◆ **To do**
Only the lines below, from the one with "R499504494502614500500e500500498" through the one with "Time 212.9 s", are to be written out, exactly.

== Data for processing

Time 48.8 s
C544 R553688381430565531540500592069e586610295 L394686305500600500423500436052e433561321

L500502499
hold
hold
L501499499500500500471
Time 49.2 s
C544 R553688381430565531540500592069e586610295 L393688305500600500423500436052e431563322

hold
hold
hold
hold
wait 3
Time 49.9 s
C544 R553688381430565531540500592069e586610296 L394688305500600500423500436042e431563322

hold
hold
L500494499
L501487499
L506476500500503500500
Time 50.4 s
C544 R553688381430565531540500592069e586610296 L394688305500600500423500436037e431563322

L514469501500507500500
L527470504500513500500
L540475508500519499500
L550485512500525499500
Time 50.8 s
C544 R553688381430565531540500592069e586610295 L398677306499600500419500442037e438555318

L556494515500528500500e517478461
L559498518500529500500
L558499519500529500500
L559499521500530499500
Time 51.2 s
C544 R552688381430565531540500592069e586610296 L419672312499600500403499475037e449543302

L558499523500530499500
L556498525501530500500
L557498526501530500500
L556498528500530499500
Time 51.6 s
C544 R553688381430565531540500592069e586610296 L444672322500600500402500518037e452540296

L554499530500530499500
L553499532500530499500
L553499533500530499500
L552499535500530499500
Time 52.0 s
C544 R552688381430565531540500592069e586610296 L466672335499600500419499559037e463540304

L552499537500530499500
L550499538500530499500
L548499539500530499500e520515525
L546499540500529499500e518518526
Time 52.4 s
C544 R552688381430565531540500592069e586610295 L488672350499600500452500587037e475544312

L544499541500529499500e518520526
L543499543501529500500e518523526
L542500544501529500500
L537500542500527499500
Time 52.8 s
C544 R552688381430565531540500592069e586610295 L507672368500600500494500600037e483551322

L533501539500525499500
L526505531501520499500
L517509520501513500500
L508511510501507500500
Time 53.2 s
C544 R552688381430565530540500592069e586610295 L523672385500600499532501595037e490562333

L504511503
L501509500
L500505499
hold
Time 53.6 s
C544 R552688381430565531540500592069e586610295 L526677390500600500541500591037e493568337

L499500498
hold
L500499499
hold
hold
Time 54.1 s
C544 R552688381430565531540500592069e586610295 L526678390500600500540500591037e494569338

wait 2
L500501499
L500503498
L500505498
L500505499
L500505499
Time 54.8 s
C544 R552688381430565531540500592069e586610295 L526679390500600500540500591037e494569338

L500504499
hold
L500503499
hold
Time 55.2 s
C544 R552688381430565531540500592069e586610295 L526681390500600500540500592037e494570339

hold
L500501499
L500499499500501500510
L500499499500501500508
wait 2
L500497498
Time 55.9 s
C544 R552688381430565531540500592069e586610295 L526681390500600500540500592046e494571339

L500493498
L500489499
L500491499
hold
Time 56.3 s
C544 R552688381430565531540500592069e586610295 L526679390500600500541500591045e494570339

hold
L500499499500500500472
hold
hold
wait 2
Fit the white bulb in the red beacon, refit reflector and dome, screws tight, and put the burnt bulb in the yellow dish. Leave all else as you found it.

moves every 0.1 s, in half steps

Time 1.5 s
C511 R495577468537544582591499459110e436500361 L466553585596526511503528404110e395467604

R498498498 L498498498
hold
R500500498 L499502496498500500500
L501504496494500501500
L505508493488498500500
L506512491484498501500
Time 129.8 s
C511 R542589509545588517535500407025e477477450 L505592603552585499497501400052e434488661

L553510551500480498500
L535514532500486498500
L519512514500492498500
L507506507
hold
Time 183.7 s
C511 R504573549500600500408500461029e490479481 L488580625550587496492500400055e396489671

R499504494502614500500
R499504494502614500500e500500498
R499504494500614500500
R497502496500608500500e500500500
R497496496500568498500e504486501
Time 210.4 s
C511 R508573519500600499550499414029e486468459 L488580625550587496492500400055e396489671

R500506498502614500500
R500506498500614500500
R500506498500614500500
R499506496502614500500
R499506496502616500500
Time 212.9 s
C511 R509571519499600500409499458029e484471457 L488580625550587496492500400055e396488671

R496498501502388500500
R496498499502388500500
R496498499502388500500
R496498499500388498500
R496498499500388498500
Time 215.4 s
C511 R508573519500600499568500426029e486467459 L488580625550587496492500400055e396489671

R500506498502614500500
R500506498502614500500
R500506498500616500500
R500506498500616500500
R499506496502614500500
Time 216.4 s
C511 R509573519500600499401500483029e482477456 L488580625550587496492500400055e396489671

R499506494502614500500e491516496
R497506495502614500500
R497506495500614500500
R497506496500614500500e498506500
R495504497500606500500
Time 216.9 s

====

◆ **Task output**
R499504494502614500500e500500498
R499504494500614500500
R497502496500608500500e500500500
R497496496500568498500e504486501
Time 210.4 s
C511 R508573519500600499550499414029e486468459 L488580625550587496492500400055e396489671

R500506498502614500500
R500506498500614500500
R500506498500614500500
R499506496502614500500
R499506496502616500500
Time 212.9 s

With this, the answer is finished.